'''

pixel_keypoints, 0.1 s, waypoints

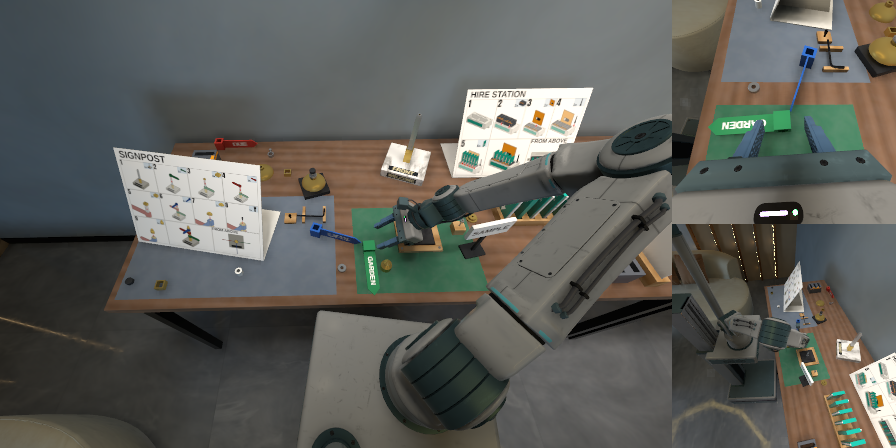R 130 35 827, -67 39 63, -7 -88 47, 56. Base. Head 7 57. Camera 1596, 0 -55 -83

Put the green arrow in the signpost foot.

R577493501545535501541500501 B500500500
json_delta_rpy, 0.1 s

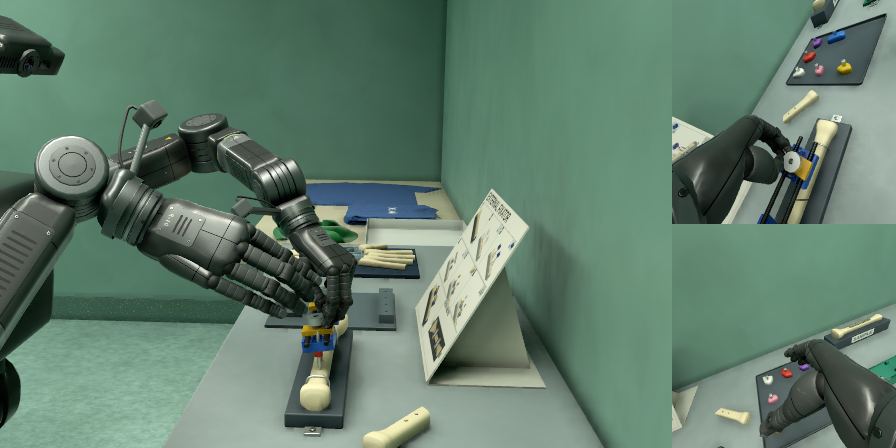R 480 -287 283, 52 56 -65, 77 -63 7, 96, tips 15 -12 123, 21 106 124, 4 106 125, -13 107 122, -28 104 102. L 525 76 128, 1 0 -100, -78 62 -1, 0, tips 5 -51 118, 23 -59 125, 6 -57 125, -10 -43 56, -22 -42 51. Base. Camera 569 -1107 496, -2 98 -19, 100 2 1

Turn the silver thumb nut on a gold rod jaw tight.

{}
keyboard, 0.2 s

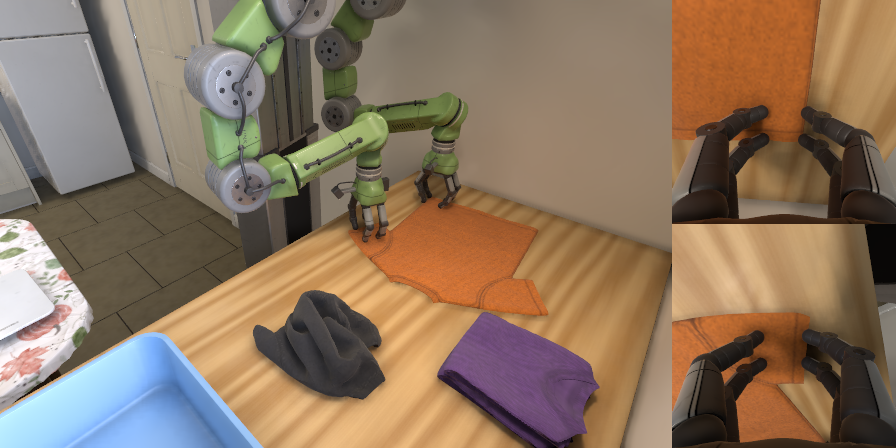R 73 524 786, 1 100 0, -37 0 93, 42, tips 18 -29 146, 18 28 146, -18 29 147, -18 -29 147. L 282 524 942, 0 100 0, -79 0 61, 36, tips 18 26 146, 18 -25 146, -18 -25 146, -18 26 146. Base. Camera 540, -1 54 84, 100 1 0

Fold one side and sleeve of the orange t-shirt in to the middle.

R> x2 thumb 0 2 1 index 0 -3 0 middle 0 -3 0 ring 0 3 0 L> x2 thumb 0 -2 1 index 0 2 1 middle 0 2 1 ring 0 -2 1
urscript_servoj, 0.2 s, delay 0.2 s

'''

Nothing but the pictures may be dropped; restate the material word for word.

pixel_keypoints, 0.1 s, waypoints

R 130 35 827, -67 39 63, -7 -88 47, 56. Base. Head 7 57. Camera 1596, 0 -55 -83

Put the green arrow in the signpost foot.

R577493501545535501541500501 B500500500
json_delta_rpy, 0.1 s

R 480 -287 283, 52 56 -65, 77 -63 7, 96, tips 15 -12 123, 21 106 124, 4 106 125, -13 107 122, -28 104 102. L 525 76 128, 1 0 -100, -78 62 -1, 0, tips 5 -51 118, 23 -59 125, 6 -57 125, -10 -43 56, -22 -42 51. Base. Camera 569 -1107 496, -2 98 -19, 100 2 1

Turn the silver thumb nut on a gold rod jaw tight.

{}
keyboard, 0.2 s

R 73 524 786, 1 100 0, -37 0 93, 42, tips 18 -29 146, 18 28 146, -18 29 147, -18 -29 147. L 282 524 942, 0 100 0, -79 0 61, 36, tips 18 26 146, 18 -25 146, -18 -25 146, -18 26 146. Base. Camera 540, -1 54 84, 100 1 0

Fold one side and sleeve of the orange t-shirt in to the middle.

R> x2 thumb 0 2 1 index 0 -3 0 middle 0 -3 0 ring 0 3 0 L> x2 thumb 0 -2 1 index 0 2 1 middle 0 2 1 ring 0 -2 1
urscript_servoj, 0.2 s, delay 0.2 s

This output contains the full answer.